Opinião
A CRISE E A DESCONFIANÇA
O mercado financeiro internacional viveu ontem um “tsunami” como consequência do impacto do coronavírus na economia mundial. As principais bolsas de valores tiveram quedas acentuadas e algumas tiveram de interromper os negócios.
Nesse cenário, o Brasil foi um dos países mais prejudicados pelo pânico nos mercados financeiros globais nesta semana. Nossa moeda foi uma das que mais se desvalorizaram e ontem chegou a bater nos R$ 4,80. Investidores ao redor do mundo estão cada vez mais pessimistas com o impacto da epidemia na economia global, mas as perdas no Brasil foram vitaminadas por fatores domésticos. Decepção com dados econômicos e previsões menores para o PIB brasileiro neste ano também pesam sobre os ativos brasileiros – especialmente no câmbio. Para a diretora de pesquisa do FMI, Gita Gopinath, os países precisam agir rapidamente para impedir que uma crise temporária provoque danos permanentes para famílias e empresas. Para Gita, é preciso evitar que se rompa “a rede de relações econômicas e financeiras entre trabalhadores e empresas, financiadores e tomadores de empréstimo, fornecedores e consumidores” em todo o mundo. Programas temporários de transferência de renda, subsídios e isenções de tributos são algumas das medidas defendidas.

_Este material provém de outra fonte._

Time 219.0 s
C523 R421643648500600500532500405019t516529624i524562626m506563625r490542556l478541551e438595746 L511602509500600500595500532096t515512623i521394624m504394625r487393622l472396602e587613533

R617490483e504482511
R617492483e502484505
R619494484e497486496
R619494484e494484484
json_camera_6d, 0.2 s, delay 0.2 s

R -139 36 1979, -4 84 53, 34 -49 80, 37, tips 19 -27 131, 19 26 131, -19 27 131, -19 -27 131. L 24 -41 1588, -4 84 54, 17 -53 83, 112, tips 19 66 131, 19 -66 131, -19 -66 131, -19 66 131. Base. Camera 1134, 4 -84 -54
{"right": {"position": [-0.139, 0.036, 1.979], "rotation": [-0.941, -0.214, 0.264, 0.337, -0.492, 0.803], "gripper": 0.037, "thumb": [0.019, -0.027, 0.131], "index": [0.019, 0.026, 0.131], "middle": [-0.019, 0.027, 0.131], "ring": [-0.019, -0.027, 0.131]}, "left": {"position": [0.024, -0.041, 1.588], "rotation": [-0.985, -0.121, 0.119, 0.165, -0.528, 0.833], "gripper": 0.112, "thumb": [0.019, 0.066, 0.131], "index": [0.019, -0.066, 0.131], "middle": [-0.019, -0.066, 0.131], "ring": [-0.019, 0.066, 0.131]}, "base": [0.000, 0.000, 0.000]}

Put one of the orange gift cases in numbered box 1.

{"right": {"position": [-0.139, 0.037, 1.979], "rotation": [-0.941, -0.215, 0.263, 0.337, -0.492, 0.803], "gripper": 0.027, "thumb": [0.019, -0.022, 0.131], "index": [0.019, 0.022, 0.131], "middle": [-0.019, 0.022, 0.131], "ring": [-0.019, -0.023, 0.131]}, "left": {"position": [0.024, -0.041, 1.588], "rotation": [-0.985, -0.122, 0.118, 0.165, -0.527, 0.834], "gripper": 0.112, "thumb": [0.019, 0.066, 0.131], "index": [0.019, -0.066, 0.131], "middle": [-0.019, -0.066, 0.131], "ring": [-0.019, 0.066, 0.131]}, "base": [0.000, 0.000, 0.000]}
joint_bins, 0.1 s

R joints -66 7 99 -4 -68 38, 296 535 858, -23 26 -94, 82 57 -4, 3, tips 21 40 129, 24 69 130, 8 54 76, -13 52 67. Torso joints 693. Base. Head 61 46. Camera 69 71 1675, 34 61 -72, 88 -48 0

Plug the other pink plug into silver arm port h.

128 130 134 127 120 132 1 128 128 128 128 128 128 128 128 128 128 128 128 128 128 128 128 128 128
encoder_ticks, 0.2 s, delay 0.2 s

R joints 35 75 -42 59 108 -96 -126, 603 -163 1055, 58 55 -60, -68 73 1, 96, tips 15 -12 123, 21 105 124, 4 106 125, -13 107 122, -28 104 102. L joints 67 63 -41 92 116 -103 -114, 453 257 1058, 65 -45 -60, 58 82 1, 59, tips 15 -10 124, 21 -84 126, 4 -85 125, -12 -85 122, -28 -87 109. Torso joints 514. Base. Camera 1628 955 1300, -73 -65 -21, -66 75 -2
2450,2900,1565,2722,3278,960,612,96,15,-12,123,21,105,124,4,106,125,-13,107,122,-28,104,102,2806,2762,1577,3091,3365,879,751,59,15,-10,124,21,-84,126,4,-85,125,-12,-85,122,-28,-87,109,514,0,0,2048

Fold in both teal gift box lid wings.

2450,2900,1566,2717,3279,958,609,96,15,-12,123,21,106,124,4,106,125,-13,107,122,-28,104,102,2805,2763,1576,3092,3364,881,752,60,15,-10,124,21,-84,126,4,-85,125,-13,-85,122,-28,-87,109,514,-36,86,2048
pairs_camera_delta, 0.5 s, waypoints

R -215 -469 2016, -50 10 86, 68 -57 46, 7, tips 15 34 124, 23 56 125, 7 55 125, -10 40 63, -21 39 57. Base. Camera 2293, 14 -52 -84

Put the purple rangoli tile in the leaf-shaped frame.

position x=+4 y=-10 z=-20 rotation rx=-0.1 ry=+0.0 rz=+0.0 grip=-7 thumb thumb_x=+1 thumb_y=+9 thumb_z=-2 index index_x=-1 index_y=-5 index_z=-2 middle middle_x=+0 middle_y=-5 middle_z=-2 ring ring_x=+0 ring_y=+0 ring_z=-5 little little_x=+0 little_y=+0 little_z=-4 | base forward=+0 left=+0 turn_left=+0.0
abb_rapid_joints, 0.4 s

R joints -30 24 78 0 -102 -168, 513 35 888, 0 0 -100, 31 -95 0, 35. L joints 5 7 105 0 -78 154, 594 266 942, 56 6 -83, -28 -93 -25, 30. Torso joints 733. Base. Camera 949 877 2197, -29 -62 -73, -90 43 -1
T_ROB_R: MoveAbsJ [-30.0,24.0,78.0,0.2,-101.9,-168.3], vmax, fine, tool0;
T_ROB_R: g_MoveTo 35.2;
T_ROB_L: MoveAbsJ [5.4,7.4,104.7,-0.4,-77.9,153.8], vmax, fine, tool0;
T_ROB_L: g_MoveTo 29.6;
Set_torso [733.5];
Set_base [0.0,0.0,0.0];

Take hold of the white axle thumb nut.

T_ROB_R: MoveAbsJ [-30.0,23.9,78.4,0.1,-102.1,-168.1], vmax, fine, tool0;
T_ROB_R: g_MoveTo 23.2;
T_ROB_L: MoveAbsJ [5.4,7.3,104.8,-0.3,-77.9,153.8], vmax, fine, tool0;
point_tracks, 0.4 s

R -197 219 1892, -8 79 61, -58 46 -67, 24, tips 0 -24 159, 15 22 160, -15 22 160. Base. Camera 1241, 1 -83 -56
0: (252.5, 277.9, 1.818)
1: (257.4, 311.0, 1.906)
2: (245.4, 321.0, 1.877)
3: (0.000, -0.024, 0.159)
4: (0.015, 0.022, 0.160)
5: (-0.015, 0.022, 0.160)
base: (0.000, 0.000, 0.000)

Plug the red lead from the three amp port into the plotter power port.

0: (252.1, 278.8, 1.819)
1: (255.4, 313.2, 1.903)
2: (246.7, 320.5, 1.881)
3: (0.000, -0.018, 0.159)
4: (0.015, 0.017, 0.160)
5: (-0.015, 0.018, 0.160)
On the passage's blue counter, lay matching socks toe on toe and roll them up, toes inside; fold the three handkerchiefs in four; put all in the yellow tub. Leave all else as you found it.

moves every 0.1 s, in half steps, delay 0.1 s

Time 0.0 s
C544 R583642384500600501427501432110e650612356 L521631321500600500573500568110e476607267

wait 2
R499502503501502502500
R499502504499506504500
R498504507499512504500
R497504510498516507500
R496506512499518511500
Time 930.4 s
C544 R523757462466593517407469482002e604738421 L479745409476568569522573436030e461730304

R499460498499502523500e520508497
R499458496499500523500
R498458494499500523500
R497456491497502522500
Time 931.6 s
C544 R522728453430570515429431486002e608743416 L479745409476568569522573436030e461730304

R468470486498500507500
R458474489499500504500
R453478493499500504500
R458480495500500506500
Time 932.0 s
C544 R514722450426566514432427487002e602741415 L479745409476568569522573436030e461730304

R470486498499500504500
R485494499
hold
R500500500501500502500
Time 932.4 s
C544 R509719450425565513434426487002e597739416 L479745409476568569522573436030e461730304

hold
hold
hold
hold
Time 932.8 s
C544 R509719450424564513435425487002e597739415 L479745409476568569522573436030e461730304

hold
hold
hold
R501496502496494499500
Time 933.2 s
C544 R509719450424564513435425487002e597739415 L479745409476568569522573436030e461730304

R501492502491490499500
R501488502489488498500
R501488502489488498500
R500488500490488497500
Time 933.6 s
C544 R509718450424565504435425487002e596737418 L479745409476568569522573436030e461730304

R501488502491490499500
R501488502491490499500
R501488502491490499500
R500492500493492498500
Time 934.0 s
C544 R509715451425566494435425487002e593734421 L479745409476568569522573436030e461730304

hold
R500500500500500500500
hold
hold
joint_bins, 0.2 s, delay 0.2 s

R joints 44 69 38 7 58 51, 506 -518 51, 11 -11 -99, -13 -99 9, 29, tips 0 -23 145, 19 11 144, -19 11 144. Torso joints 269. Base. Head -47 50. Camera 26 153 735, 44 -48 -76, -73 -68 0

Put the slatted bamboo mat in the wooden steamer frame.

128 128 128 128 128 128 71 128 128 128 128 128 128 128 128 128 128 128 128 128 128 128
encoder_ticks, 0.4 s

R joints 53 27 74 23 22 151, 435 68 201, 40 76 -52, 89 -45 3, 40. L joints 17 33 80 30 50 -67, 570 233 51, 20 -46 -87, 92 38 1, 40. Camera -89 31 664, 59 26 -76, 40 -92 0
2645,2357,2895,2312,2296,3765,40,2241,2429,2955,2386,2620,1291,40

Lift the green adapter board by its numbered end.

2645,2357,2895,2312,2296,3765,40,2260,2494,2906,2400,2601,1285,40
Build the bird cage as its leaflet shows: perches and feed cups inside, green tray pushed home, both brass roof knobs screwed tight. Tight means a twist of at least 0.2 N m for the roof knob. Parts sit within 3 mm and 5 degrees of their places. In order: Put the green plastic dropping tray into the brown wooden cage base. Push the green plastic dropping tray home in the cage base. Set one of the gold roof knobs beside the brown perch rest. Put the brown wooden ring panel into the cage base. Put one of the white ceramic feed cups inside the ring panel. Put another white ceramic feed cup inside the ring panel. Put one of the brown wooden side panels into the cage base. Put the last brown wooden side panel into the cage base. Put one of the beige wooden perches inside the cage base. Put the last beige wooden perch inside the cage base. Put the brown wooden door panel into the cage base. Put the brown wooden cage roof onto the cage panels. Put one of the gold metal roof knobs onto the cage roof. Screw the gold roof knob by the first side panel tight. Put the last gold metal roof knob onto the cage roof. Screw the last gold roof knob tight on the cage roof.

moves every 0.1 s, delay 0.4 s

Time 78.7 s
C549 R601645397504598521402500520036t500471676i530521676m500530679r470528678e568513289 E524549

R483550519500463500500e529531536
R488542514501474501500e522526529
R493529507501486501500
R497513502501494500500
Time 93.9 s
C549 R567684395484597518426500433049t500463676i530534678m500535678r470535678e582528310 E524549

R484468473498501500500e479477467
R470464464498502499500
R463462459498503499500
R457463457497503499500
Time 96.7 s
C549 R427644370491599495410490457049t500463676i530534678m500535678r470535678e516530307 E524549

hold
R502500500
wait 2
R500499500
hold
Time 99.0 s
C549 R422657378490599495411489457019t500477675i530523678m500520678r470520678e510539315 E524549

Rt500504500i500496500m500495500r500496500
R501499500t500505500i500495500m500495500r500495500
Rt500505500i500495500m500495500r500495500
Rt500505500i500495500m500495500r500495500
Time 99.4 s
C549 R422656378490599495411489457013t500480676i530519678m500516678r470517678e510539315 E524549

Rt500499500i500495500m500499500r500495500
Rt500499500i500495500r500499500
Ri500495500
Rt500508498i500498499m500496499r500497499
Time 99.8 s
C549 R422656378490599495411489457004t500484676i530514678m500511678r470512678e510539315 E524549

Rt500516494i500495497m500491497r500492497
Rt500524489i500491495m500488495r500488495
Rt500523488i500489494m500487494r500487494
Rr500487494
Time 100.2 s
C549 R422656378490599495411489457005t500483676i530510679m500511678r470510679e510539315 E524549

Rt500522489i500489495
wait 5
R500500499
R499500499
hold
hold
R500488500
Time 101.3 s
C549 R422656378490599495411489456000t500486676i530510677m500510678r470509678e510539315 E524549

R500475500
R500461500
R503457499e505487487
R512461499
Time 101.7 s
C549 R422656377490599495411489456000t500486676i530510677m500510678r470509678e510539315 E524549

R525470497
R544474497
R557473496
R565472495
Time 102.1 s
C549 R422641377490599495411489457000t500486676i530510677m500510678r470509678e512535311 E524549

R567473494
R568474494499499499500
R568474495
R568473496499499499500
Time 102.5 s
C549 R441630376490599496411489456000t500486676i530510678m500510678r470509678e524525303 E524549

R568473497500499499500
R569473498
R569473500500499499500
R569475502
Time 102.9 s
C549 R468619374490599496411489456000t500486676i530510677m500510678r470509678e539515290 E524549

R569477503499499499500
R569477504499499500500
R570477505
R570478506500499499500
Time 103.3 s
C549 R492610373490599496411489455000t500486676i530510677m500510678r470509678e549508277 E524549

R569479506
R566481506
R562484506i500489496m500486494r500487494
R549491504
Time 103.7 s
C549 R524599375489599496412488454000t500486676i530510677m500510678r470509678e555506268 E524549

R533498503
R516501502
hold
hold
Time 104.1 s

A diretora do FMI recomenda que os governos reforcem a proteção tanto a desempregados quanto a trabalhadores afastados por problemas de saúde, aumentando a duração de benefícios ou relaxando as exigências para obtê-los. O fato é que o avanço do coronavírus deve reduzir o crescimento da economia brasileira neste ano, frustrando mais uma vez as previsões dos analistas. E não se trata apenas da pandemia. O atual presidente prefere perder tempo com questões menores, jogando para terceiros a culpa pelas questões mal resolvidas. Enquanto isso, a equipe econômica não parece ter ideia clara do que fazer nesse momento cruciante. Com isso, a incerteza tende a se elevar. Sem confiança no governo e em sua política econômica, não há investimento; sem investimento, nenhum país consegue crescer.